Running this reveals something interesting. The probability of the hypothesis that UberEats is the most popular comes out to ~77%, which is about 5% more than before. What's going on here? It turns out that prior we baked in before, although it didn't favor any courier over the others, did have some bias built-in.
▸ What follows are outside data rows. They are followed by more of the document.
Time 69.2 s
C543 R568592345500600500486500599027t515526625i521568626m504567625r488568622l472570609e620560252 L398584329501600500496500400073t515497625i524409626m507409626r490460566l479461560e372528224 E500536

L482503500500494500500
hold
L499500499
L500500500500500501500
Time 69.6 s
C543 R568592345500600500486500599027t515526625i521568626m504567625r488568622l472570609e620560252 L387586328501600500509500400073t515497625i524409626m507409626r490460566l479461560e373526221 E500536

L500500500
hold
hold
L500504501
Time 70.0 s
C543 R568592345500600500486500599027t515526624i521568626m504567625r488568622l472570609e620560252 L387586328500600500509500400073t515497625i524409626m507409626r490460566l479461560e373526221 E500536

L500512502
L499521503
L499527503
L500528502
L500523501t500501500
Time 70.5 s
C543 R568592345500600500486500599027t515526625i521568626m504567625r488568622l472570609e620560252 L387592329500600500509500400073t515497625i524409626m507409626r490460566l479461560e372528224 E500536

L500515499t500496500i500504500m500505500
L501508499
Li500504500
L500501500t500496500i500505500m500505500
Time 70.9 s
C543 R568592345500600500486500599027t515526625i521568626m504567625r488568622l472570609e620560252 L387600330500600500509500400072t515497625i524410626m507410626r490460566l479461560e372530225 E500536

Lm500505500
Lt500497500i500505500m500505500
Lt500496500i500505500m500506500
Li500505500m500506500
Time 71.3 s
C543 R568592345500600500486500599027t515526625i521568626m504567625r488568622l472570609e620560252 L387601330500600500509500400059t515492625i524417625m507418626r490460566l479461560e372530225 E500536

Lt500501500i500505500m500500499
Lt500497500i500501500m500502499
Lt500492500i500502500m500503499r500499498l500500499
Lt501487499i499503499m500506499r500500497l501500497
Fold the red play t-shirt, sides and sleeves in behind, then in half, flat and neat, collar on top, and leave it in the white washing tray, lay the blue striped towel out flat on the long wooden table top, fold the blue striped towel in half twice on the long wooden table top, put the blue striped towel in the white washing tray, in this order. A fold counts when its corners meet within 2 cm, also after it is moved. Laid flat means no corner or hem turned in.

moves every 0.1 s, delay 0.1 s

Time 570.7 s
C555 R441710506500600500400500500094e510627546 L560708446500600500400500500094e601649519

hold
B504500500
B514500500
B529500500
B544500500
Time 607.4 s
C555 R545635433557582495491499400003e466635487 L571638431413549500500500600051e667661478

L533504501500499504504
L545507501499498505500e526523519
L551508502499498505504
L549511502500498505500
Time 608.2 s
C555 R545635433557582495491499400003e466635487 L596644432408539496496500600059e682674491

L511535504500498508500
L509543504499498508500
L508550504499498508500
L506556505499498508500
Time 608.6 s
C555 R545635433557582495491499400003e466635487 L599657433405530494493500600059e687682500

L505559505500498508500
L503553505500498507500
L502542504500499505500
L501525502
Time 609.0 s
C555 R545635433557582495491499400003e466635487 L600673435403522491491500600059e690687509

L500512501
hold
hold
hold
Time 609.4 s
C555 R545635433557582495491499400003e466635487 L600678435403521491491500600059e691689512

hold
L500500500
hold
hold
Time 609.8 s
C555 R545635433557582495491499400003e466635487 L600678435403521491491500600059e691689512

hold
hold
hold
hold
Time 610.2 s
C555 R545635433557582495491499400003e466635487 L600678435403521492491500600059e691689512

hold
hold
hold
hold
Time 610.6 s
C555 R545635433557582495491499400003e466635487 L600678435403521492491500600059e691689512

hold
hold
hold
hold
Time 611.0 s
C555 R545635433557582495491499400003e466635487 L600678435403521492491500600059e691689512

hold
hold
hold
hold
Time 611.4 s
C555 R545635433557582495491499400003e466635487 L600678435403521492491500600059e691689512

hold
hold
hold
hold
We sampled each individual `raw`

RV uniformly between 0 and 1, and then divided by the `sum`

. Each `raw`

's mean is 0.5, `sum`

's mean is 2, so the `ps`

component's mean is 0.25. So by constructing the prior like this, we biased it towards `(0.25, 0.25, 0.25, 0.25)`

, ie. we said this is a more likely prior than eg. `(0.7, 0.1, 0.1, 0.1)`

. This can be seen by using MCMC to just sample:

```
with pm.Model() as model:
k = 4
rs = [pm.Uniform('raw%s' % i, 0, 1) for i in range(k)]
s = pm.Deterministic('sum', sum(rs))
[pm.Deterministic('p%s' % i, rs[i]/s) for i in range(k)]
trace = pm.sample(draws=10*1000, progressbar=True)
pm.traceplot(trace)
```

Looking at the `sum`

:

Versus the Dirichlet distribution (see this blog post for more):

```
with pm.Model() as model:
k = 4
pm.Dirichlet('ps', a=1*np.ones(k))
trace = pm.sample(draws=10*1000, progressbar=True)
pm.traceplot(trace)
```

I would say the original post is buggy, because I intended to make no prior assumption (=use the "uninformative prior"), so the Dirichlet distribution (at 𝛼=1) is the right prior.